Giovedì scorso, a Piazzapulita, Bersani ha fatto garbatamente scempio dell’ennesimo polletto di allevamento del quasi-giornalismo nostrano. Il tipetto, di cui non farò il nome perché né io né voi abbiamo tempo da perdere, era armato di quel consueto livore madido (mal) travestito da rispetto istituzionale. Egli inveiva dunque su Bersani, reo di avere accettato tutto da Conte, notoriamente il Padre di ogni Male secondo i “sinistrati per Salvini”. Bersani, con fermezza rara, ha rovesciato in un amen l’assioma: “Non sono io a dover spiegare la mia difesa di Conte, casomai siete voi giornalisti che dovreste spiegare perché lo avete sempre massacrato”. Il tipetto non lo ammetterà mai, e forse neanche se n’è accorto, ma non si vedeva una simile macellazione mediatica dai tempi di Madama Boschi ospite di Lilli Gruber qualche mese fa.
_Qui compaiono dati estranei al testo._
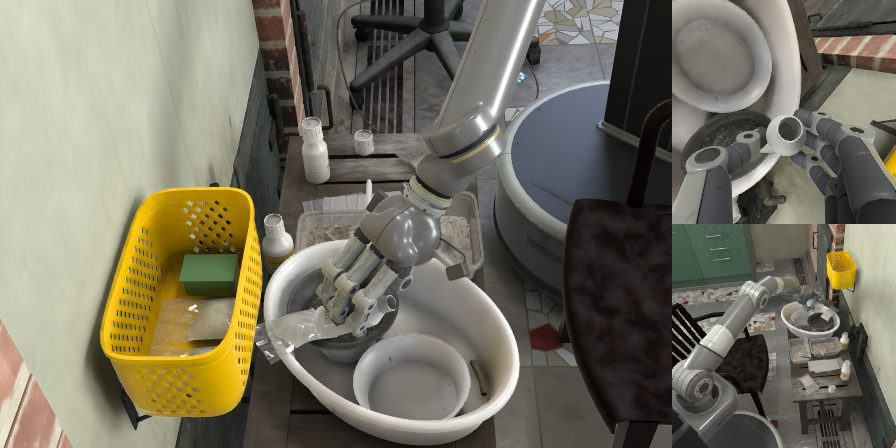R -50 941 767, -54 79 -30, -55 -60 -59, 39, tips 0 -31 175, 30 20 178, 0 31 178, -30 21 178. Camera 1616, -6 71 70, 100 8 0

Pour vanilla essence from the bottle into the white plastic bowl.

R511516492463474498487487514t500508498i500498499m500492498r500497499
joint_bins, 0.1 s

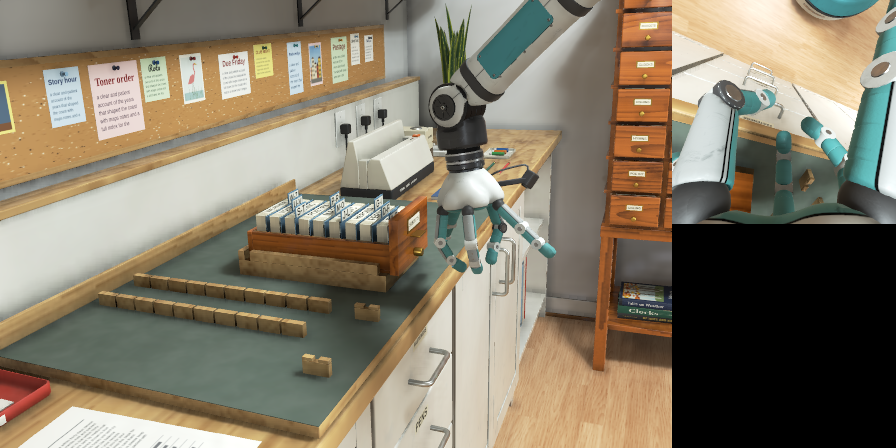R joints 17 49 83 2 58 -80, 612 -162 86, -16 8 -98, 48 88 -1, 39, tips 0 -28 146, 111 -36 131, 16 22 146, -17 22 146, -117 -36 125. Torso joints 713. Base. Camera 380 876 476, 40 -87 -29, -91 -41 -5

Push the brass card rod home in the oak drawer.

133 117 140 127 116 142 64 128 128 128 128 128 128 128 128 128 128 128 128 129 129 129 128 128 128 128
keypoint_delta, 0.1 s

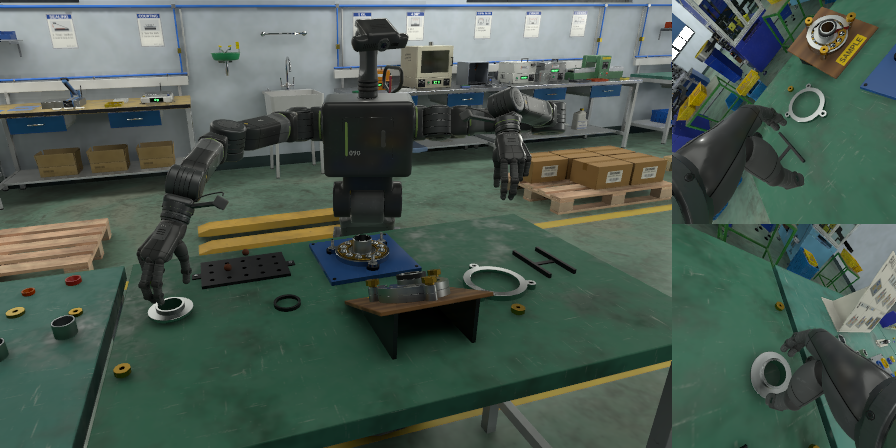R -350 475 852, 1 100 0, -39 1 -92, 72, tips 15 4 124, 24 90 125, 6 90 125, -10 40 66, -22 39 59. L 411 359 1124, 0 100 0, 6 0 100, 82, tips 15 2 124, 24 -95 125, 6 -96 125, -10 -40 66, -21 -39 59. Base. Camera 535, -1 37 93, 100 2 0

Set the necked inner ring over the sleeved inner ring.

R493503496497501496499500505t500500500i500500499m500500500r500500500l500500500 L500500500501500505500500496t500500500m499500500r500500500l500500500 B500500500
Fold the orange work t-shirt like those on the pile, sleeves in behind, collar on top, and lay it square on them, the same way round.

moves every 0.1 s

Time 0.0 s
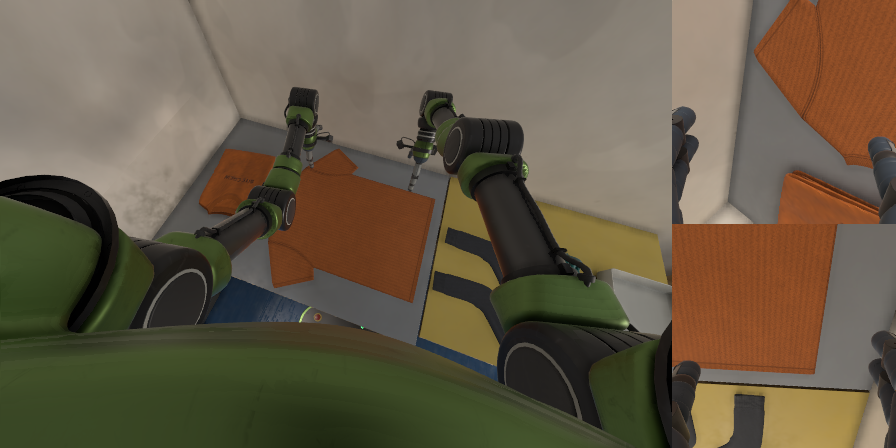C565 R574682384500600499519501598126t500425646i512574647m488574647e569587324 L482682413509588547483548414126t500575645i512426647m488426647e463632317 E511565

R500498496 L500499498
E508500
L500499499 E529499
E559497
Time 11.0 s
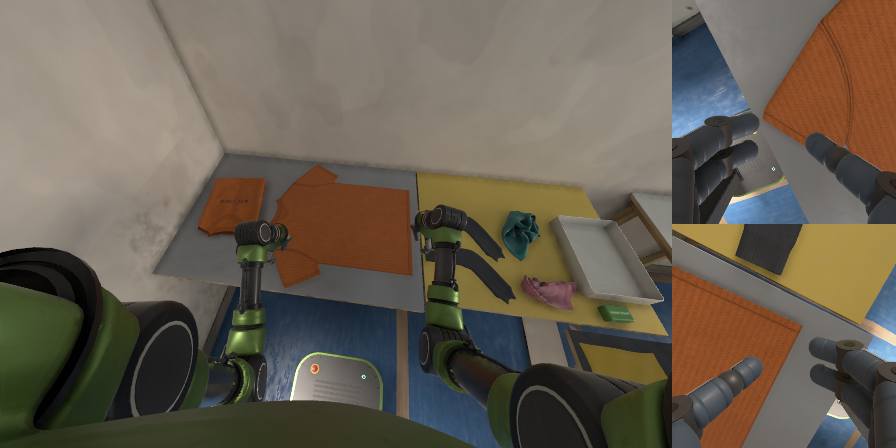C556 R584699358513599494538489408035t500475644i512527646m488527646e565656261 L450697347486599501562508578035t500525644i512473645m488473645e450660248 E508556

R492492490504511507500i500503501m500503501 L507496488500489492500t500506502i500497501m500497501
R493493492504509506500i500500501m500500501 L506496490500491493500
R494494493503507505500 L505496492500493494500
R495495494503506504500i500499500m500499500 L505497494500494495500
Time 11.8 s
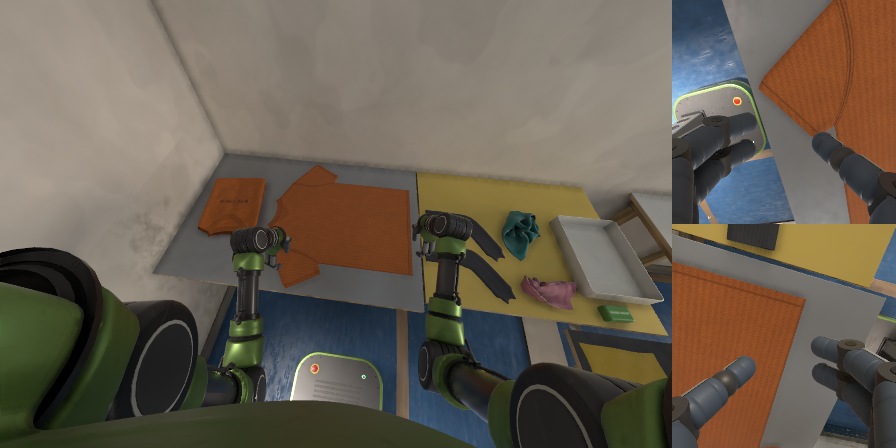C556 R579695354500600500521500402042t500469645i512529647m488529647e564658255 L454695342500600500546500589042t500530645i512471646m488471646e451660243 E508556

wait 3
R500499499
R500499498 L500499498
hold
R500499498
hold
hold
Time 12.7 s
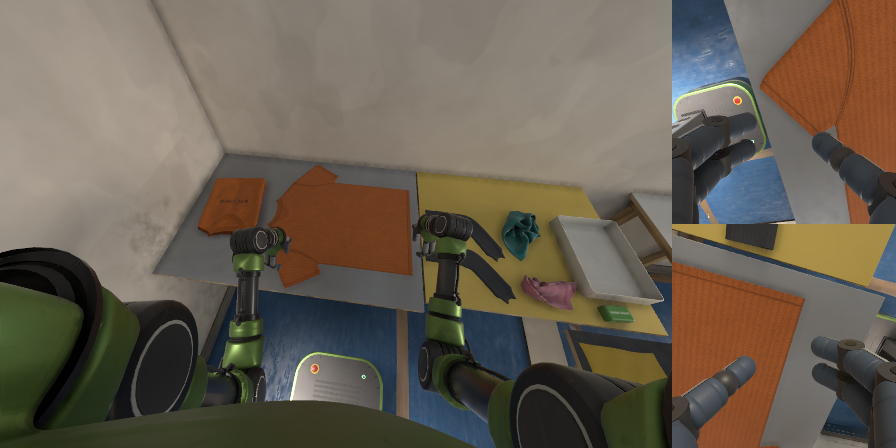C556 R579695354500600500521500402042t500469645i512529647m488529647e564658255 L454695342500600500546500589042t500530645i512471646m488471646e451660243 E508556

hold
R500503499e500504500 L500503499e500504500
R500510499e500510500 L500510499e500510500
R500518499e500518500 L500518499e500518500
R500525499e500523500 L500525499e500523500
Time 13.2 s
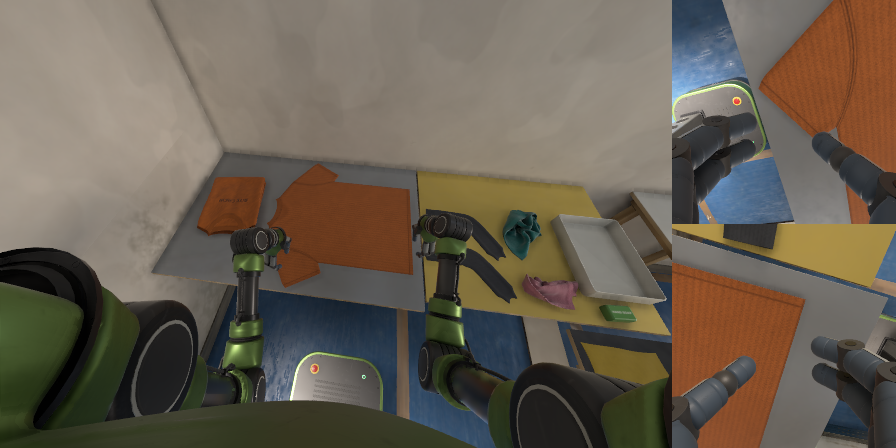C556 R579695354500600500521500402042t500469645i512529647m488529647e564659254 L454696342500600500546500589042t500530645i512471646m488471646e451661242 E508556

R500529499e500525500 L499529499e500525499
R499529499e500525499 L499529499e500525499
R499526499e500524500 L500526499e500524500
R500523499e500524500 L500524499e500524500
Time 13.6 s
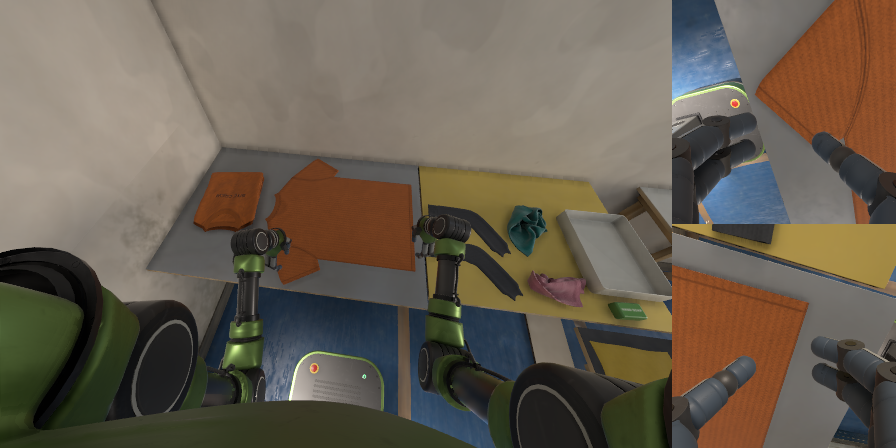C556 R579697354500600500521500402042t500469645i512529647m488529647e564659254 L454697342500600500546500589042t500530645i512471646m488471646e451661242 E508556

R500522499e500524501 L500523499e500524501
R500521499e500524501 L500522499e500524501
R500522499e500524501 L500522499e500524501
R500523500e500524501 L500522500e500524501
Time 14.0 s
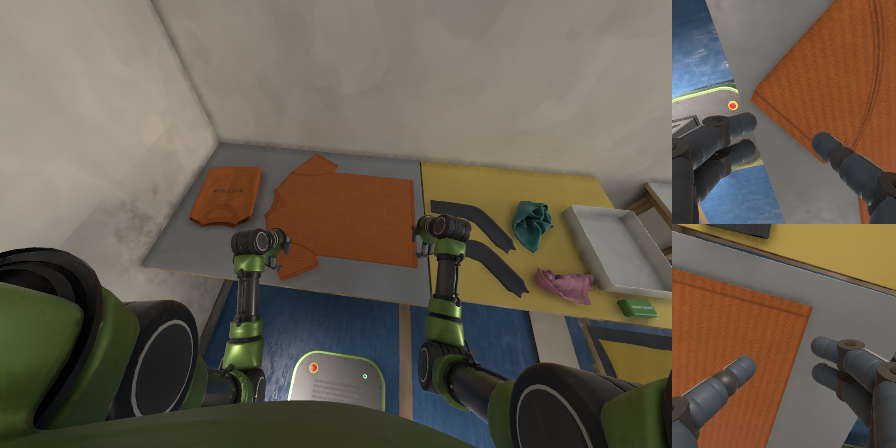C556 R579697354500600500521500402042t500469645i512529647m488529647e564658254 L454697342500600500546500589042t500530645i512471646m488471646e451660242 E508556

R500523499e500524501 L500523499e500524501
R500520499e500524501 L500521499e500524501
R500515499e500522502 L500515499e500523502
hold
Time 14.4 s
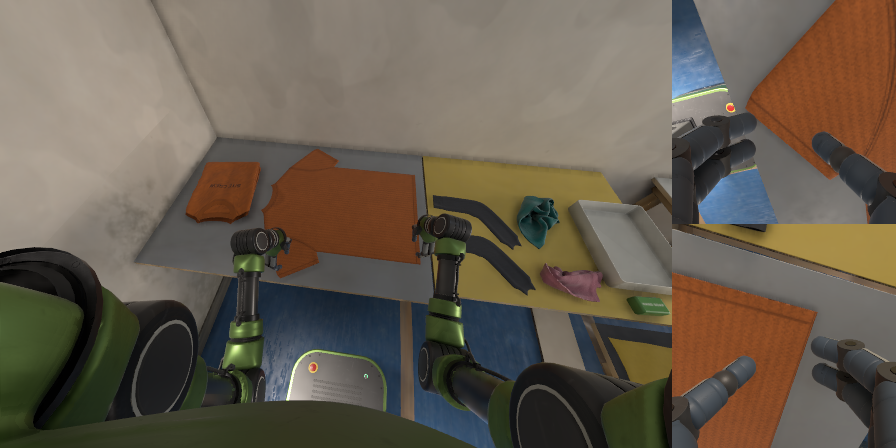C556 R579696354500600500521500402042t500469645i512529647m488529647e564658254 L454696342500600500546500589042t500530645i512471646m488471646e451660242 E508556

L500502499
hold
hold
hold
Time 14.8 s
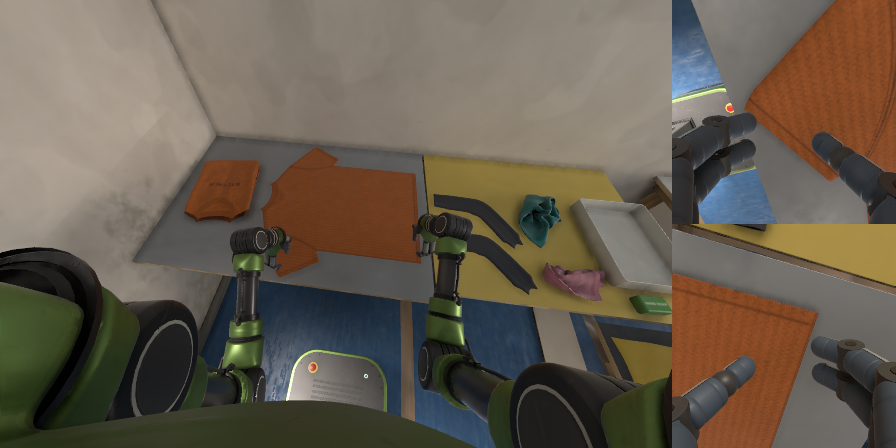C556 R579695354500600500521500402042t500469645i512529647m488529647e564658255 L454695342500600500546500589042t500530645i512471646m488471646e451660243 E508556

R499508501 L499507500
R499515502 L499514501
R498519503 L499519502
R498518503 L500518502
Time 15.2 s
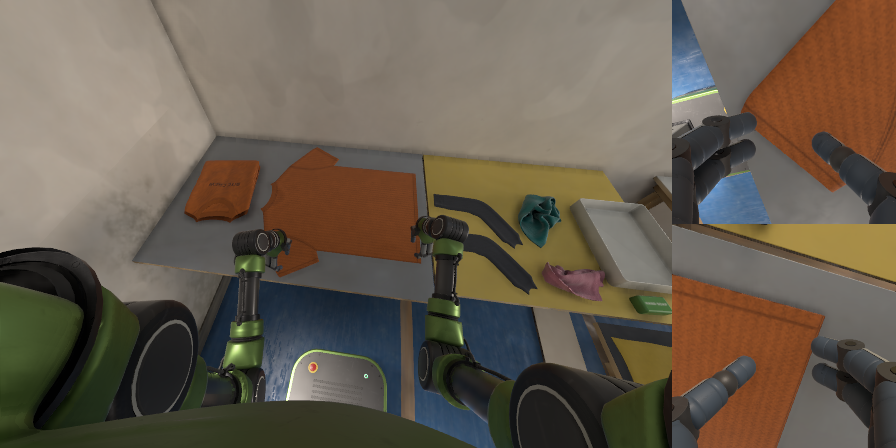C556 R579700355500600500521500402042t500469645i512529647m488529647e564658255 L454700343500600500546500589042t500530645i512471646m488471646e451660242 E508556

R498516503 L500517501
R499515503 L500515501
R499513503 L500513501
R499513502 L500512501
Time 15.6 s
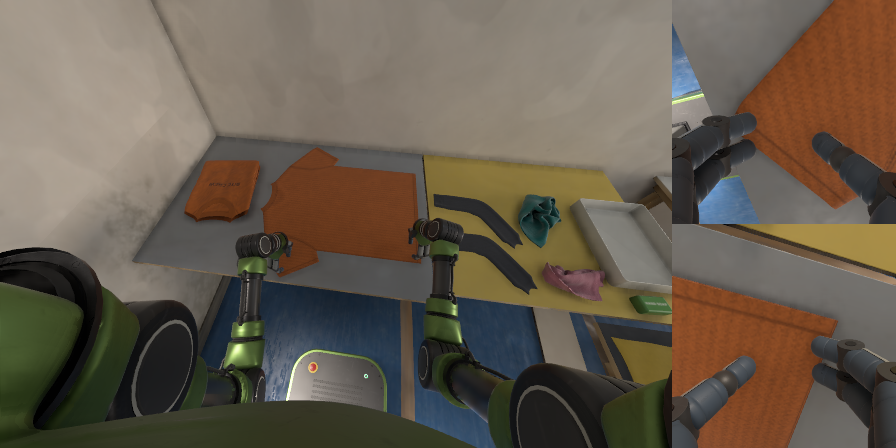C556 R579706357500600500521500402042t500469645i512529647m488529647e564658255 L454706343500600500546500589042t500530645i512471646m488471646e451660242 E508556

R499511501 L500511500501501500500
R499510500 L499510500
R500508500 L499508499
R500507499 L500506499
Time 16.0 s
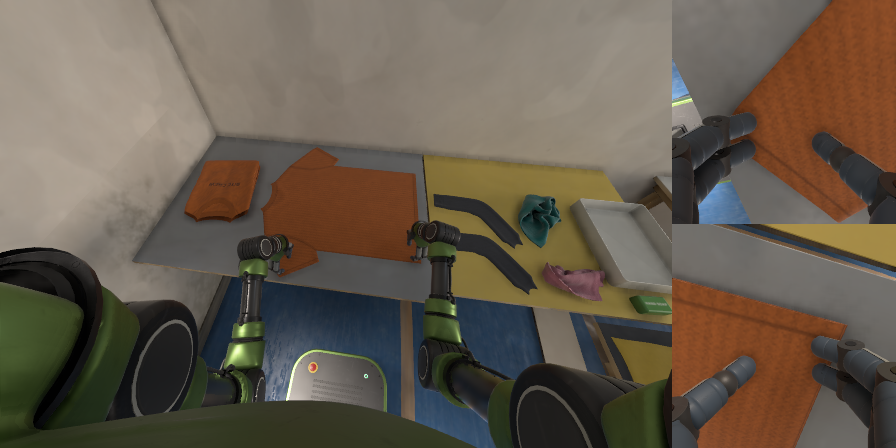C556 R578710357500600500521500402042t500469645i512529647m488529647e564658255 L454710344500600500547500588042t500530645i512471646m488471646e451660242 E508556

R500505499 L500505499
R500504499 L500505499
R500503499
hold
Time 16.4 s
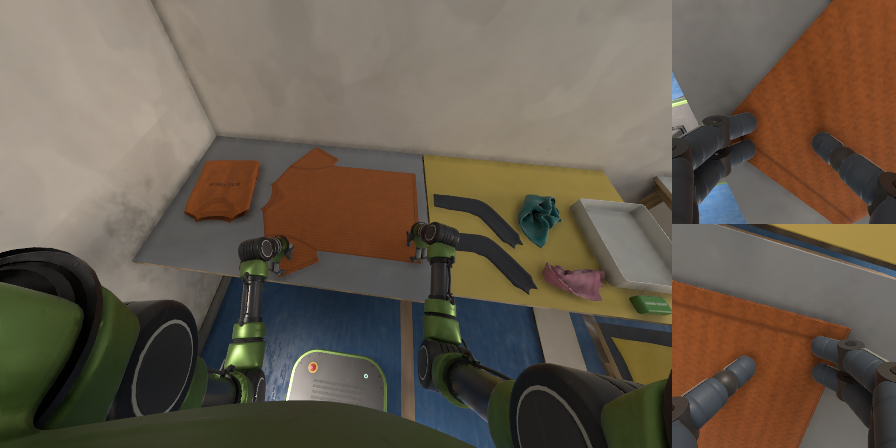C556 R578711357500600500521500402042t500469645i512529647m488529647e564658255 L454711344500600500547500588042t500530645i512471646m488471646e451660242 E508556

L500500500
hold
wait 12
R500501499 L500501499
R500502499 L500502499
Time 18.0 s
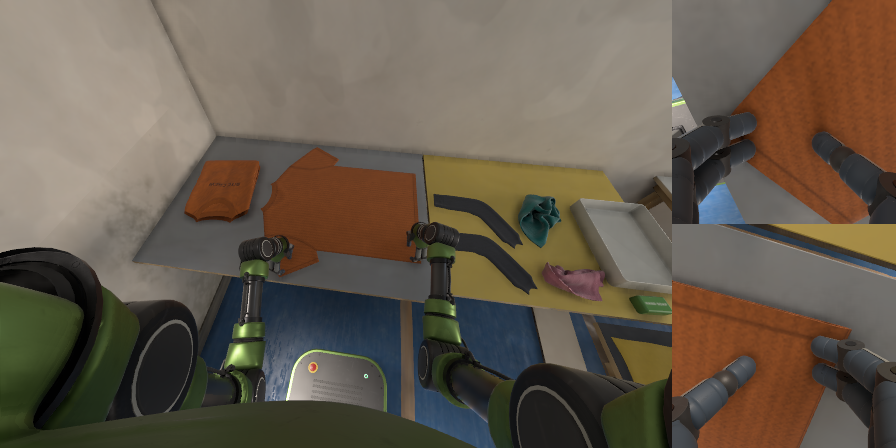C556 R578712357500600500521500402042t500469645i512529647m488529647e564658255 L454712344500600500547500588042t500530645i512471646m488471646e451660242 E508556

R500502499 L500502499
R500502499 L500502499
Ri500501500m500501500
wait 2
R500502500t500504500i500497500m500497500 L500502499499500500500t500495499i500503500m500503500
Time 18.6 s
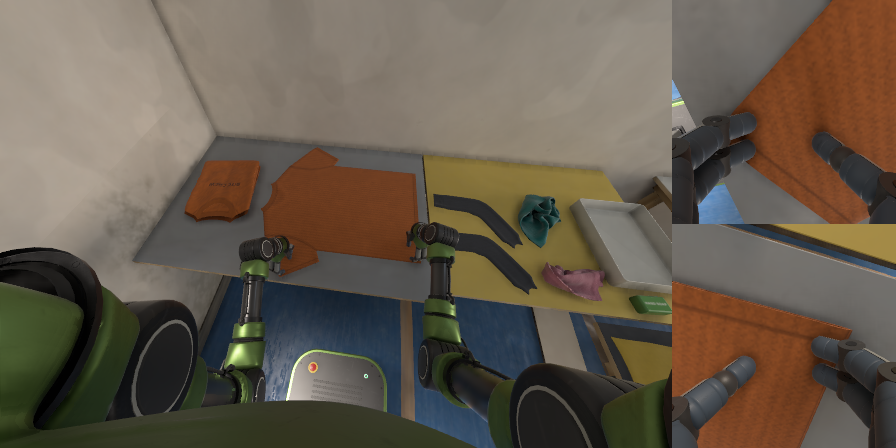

Non è dato sapere se il Pd del futuro vorrà somigliare di nuovo a Renzi o Bersani. Tenendo conto che è popolato da troppi Marcucci e dunque le sbaglia tutte, temo la prima.
Pazienza: vorrà dire che Bersani continuerà a predicare nel deserto. Per poi sentirsi dire, quando ovviamente sarà troppo tardi, che aveva ragione lui.